1

I'm really new to R and trying to solve a, for me, challenging problem.

I have a .csv file containing 22.388 rows with comma separated integers. I want to find all possible combinations of pairs of the integers for each row separately and list them pair for pair, so that I'll be able to make a visual representation of them as clusters.

I've tried installing the combinat package for R but I can't seem to solve the problem.

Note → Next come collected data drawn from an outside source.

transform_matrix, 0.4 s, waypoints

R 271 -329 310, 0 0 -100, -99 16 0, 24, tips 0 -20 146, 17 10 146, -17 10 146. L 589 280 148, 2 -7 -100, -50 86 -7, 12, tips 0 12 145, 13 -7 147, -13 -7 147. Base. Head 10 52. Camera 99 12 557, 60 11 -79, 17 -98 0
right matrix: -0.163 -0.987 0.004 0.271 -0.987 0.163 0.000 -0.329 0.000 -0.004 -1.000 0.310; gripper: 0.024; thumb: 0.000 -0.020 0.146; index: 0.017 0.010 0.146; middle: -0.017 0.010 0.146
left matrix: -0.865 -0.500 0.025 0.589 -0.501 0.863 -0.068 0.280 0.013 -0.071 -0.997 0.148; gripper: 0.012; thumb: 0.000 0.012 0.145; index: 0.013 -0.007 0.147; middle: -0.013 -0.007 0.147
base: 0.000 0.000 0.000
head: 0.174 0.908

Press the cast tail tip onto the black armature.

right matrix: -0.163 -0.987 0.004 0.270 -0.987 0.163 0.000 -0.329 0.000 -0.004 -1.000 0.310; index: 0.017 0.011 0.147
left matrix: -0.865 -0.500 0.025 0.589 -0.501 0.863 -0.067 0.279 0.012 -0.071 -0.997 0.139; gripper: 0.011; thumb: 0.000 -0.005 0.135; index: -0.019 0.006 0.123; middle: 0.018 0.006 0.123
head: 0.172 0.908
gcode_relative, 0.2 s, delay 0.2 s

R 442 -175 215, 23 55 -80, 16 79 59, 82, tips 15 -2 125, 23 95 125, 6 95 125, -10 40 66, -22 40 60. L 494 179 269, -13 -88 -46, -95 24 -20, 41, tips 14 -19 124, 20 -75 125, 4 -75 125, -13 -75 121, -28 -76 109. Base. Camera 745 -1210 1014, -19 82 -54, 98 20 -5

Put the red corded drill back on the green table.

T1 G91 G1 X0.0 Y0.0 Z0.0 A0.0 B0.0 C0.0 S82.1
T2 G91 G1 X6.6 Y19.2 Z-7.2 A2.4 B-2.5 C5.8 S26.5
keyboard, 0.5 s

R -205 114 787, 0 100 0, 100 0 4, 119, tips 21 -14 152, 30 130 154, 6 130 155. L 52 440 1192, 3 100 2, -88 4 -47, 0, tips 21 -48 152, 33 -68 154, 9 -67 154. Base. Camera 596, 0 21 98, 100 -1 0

An example from my file would be

2 13

2 8 6

Which should be listed in possible combinations of pairs like this.

2, 13
2, 8
2, 6
8, 6

Cœur
  • 37,241
  • 25
  • 195
  • 267

2 Answers2

0

combn gives the combinations of the vector elements. paste the combinations together with apply:

x <- c(2, 13)
y <- c(2, 8, 6)
apply(combn(x, 2), 2, paste, collapse=' ')
[1] "2 13"

Loop over these:

unlist(sapply(list(x, y), function(x) apply(combn(x, 2), 2, paste, collapse=' ')))
## [1] "2 13" "2 8"  "2 6"  "8 6" 
Matthew Lundberg
  • 42,009
  • 6
  • 90
  • 112
0

Sample input - replace textConnection(...) with your csv filename.

csv <- textConnection("2,13
2,8,6")

This reads the input into a list of values:

input.lines  <- readLines(csv)
input.values <- strsplit(input.lines, ',')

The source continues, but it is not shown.